The main thing to know is that this work adds two specific pieces to map updates: a per-class calibrated commit gate and a per-event conflict-drop window that blocks foundation-model claims contradicted by the geometric channel right at the moment. That pairing is presented as new for handling uncalibrated semantic inputs in persistent robotic maps.

It does a solid job showing the effect on real data. On KITTI-360 the car commit precision rises from 43.9% with calibration alone to 99.7% with the full operator, and mean per-class IoU moves from 0.180 to 0.522. The same pattern holds on ScanNet. The results stay strong when the geometric channel is an off-the-shelf Mask2Former instead of oracle ground truth, and the framework does not depend on which foundation model supplies the semantics. It also keeps more compositional true positives at higher precision than a monolithic VLM prompt.

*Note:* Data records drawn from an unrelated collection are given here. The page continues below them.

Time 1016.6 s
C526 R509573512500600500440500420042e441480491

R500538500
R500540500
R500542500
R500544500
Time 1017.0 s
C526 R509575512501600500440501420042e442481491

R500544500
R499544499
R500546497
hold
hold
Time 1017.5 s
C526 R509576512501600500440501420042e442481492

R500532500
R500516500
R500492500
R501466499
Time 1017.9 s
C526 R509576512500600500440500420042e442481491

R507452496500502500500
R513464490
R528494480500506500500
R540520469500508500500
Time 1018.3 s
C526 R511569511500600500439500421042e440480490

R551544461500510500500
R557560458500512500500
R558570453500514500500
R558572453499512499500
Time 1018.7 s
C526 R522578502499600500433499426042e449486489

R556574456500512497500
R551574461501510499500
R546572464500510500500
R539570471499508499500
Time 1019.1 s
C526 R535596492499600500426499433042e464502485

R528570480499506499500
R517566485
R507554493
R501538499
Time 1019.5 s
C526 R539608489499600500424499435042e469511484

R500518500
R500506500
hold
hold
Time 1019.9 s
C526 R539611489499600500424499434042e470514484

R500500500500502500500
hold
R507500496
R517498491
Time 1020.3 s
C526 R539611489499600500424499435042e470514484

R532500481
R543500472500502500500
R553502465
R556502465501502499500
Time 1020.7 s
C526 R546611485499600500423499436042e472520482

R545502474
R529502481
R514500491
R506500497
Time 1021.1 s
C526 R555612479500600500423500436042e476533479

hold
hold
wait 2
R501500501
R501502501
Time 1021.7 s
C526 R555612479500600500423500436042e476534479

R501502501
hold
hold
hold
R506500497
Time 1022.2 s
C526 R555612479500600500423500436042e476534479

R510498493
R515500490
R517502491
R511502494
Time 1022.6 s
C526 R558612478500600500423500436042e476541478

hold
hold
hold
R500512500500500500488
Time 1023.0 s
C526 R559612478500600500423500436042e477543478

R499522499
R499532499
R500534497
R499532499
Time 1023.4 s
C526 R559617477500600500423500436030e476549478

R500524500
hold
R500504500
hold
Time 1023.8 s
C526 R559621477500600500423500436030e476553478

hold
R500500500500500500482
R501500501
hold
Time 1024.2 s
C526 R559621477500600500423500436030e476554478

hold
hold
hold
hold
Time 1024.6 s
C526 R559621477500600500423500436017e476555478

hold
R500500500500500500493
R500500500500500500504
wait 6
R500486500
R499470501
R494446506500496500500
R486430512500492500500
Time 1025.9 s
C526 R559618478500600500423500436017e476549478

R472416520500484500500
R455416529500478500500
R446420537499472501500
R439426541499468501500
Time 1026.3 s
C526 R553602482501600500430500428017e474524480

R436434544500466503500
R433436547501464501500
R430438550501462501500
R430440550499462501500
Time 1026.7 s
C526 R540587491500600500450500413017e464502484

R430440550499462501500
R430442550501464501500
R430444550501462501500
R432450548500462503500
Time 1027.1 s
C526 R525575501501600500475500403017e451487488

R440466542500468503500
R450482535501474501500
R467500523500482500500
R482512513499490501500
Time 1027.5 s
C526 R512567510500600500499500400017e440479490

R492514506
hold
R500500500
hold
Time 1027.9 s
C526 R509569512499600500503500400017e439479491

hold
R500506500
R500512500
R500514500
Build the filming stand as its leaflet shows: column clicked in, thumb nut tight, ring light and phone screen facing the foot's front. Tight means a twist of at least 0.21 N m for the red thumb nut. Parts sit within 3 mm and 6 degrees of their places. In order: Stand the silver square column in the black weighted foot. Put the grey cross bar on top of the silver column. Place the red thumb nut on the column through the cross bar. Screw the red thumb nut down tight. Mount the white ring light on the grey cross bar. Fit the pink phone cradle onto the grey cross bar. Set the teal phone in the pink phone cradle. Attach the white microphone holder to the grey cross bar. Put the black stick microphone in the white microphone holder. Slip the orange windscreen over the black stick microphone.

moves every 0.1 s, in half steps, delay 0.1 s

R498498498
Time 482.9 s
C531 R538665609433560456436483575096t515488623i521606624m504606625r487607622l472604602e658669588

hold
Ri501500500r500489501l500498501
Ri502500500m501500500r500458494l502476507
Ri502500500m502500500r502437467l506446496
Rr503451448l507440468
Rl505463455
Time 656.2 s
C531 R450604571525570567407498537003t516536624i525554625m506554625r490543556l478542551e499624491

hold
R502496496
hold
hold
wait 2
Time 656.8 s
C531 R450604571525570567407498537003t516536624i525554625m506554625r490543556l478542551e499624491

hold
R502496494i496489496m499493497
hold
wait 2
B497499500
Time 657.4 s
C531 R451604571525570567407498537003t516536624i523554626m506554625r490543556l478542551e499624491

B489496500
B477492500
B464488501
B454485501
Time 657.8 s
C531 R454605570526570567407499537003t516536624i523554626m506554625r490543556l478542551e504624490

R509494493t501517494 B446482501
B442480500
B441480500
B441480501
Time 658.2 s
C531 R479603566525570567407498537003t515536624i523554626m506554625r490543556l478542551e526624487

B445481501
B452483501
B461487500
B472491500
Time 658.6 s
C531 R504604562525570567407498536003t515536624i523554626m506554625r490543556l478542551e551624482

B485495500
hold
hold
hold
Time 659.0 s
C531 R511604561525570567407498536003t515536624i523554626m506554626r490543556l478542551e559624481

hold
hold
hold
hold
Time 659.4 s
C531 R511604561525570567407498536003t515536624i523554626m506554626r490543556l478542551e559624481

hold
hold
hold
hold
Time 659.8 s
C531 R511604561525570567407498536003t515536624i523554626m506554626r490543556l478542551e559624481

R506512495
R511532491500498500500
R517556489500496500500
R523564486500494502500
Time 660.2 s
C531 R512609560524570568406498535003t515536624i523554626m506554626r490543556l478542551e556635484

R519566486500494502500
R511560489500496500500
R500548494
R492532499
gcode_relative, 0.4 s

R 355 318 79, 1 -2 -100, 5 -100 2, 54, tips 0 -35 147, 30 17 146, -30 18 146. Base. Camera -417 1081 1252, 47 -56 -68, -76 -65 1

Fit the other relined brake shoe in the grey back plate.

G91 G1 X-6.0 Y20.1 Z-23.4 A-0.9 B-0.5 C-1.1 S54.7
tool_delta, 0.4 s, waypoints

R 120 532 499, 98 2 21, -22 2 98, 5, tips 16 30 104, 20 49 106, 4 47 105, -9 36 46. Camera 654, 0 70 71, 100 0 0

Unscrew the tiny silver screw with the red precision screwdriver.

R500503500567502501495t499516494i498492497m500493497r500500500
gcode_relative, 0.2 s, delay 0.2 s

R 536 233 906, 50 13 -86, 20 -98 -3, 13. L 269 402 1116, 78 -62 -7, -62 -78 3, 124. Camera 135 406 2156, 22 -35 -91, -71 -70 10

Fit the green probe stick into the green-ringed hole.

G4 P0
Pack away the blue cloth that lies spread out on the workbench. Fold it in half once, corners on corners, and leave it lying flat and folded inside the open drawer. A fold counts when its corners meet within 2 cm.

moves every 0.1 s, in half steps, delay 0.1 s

The soft spot is exactly the one the stress-test flags. The precision jump depends on the geometric channel correctly spotting contradictions; any mismatch in timing, viewpoint, or label detail between channels can create false drops or missed ones. The paper gives end-to-end map metrics but no auxiliary numbers on conflict-detection precision or recall against known contradictions. Without that, it is hard to tell how much of the improvement is genuine consistency enforcement versus simply refusing more claims.

This is aimed at people building semantic maps that combine reliable geometry with foundation-model outputs. The concrete operator, public datasets, and side-by-side numbers make it worth a serious referee even if the conflict validation needs tightening.

Referee Report

2 major / 2 minor

Summary. The manuscript proposes an update operator for persistent robotic maps fusing foundation-model semantic claims with geometric perception assertions. The operator uses a per-class calibrated commit gate and a per-event conflict-drop window to refuse foundation-model claims contradicted by the geometric channel at claim time. Evaluations on KITTI-360 and ScanNet (with both oracle panoptic ground truth and off-the-shelf Mask2Former) report substantially higher committed-map accuracy than calibration-only or monolithic VLM baselines (e.g., KITTI car commit precision 99.7% vs. 43.9%; mean per-class IoU 0.522 vs. 0.180), while retaining more compositional true positives and remaining invariant under foundation-model substitution.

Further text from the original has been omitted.